Comparison of Hot Corrosion Behavior of Ni36Fe34Al17Cr10Mo1Ti2 and Ni34Co25Fe12Al15Cr12W2 Alloys in NaCl-KCl-Na2SO4 Salt

Hot corrosion in molten salt is a complex process, involving both chemical corrosion and electrochemical corrosion. Interfacial reactions and oxide dissolution can also impact the corrosion results. Compared with single component/type salt, multi-component/type hot corrosion leads to more severe degradation, while the multi-component alloys offer potential chances for developing anti-corrosion metallic materials. In this study, we aim to elucidate the hot corrosion behavior and gain a better understanding of the corrosion mechanism of the multi-component alloys under multi-component/type NaCl-KCl-Na2SO4 salt. The corrosion behavior of dual-phase Ni36Fe34Al17Cr10Mo1Ti2 (HEA-1) and Ni34Co25Fe12Al15Cr12W2 (HEA-2) alloys was studied within NaCl-KCl-Na2SO4 molten salt with mass ratios of 5:5:1 and 5:5:2. After exposure to the salt at 650 degrees C for 168 h, it was found that the Ni34Co25Fe12Al15Cr12W2 exhibited better corrosion resistance than Ni36Fe34Al17Cr10Mo1Ti2. The improved performance of Ni30Co25Fe12Al15Cr12W2 alloy was attributed to the Co element, which facilitated the formation of dense oxides scale and enhanced scale adhesion.

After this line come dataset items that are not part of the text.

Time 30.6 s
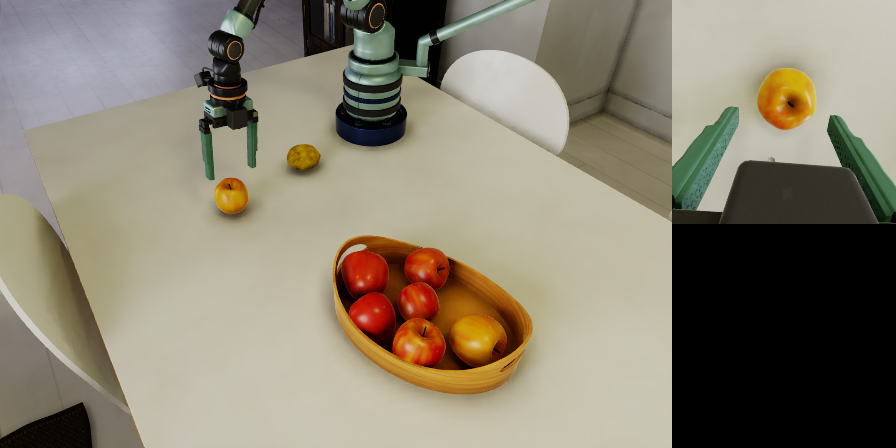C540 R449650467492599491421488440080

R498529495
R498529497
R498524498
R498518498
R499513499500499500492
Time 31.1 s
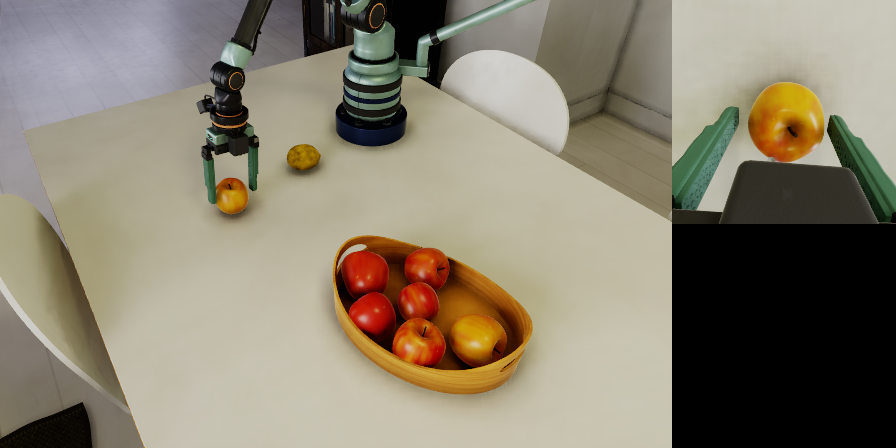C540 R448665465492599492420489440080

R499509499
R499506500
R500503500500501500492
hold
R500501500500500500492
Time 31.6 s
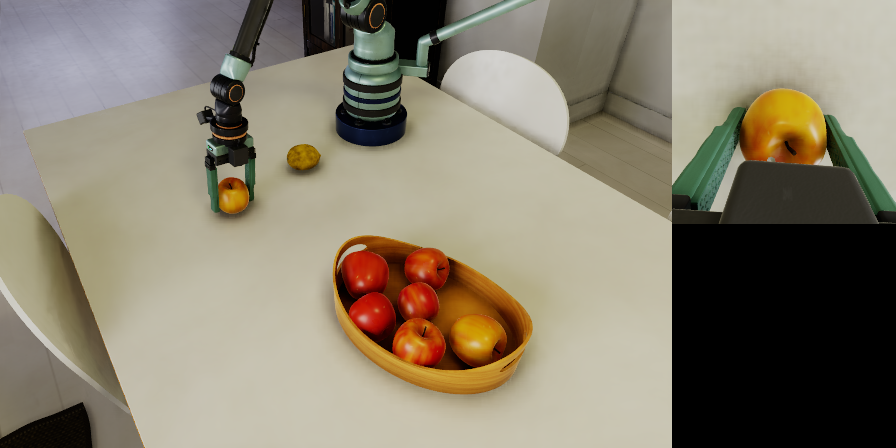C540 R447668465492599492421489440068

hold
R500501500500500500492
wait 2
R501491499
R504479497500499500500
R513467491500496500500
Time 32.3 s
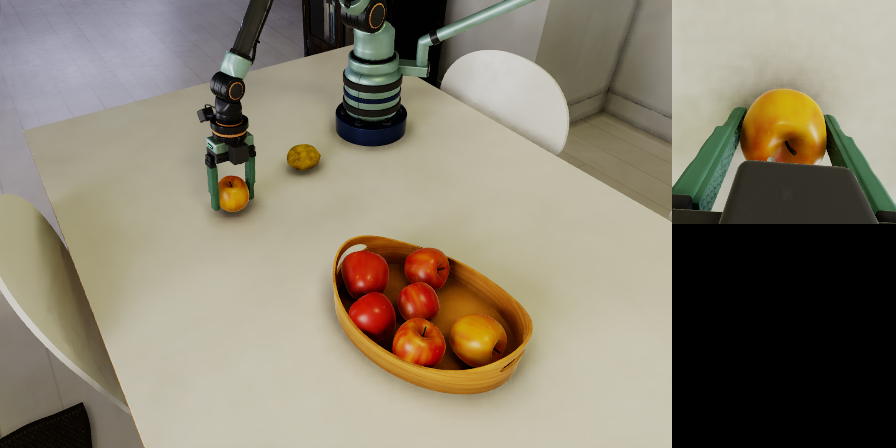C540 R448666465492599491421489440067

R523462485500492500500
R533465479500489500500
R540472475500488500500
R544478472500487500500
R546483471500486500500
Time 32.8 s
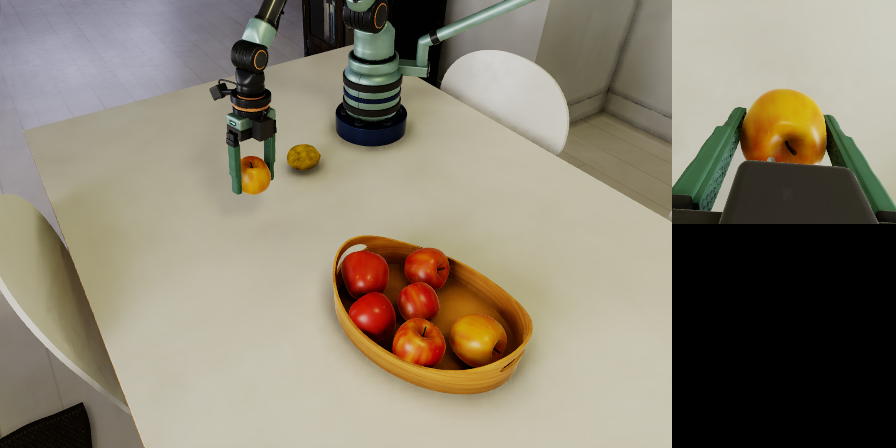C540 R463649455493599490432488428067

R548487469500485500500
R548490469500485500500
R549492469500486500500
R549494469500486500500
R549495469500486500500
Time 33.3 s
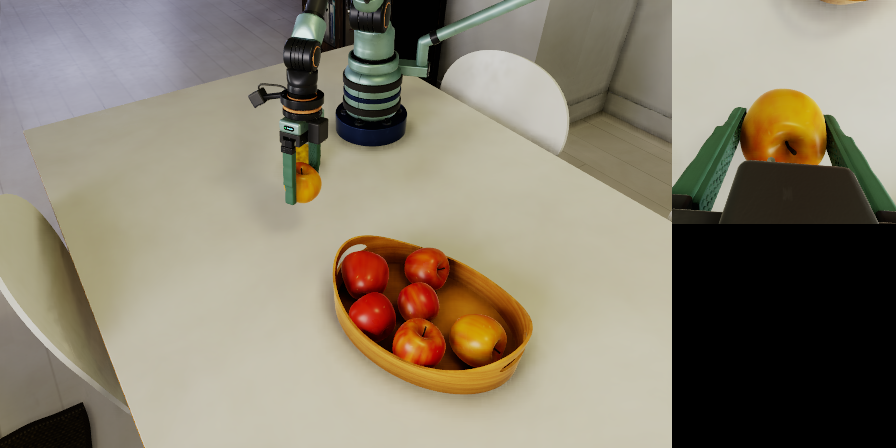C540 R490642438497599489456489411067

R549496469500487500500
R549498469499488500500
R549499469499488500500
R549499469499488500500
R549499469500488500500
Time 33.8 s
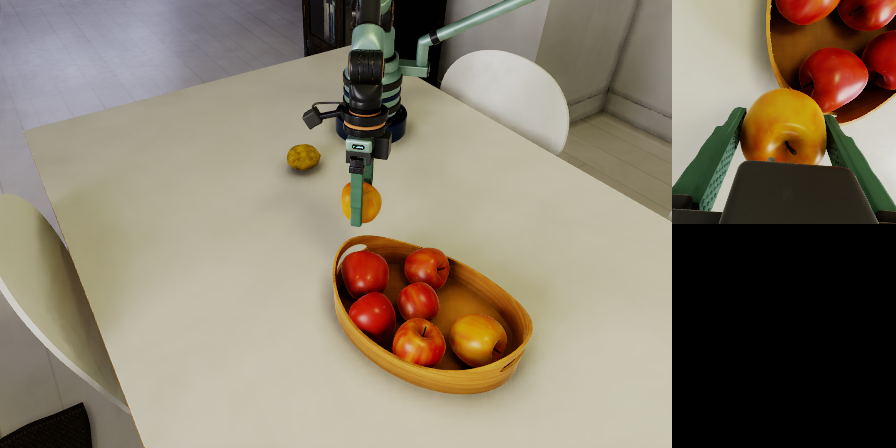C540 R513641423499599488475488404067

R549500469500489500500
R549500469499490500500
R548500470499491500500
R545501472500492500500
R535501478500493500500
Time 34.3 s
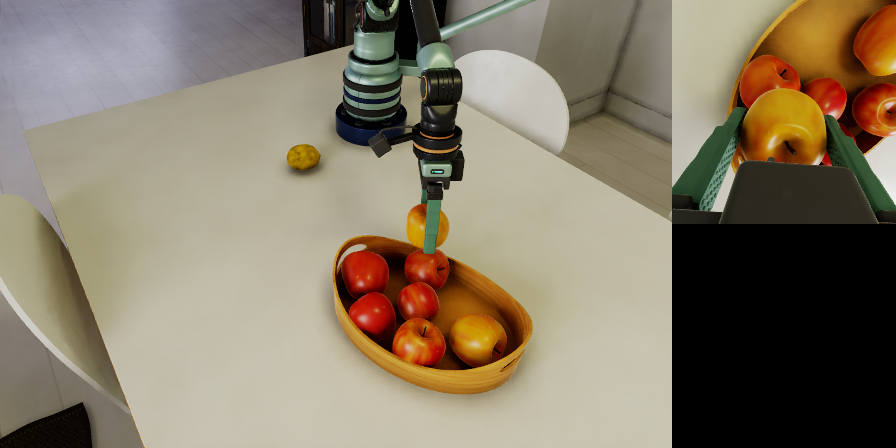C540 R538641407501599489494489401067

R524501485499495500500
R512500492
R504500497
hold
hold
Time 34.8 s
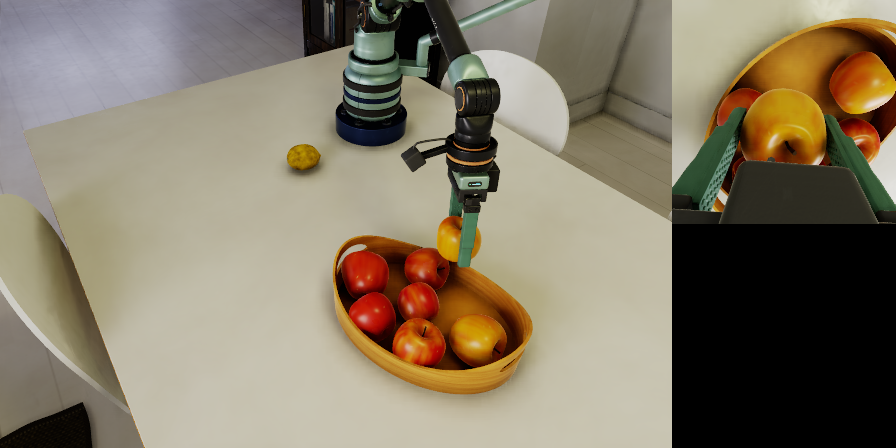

Alkali chlorides with stronger penetration ability dominated the corrosion process and alkali sulfate further aggravated the corrosion. The primary corrosion mechanisms involved in this process were identified as "electrochemical mechanism" attacking the body-centered cubic structure in the alloys and "active oxidation" causing dissolution of the alloy elements.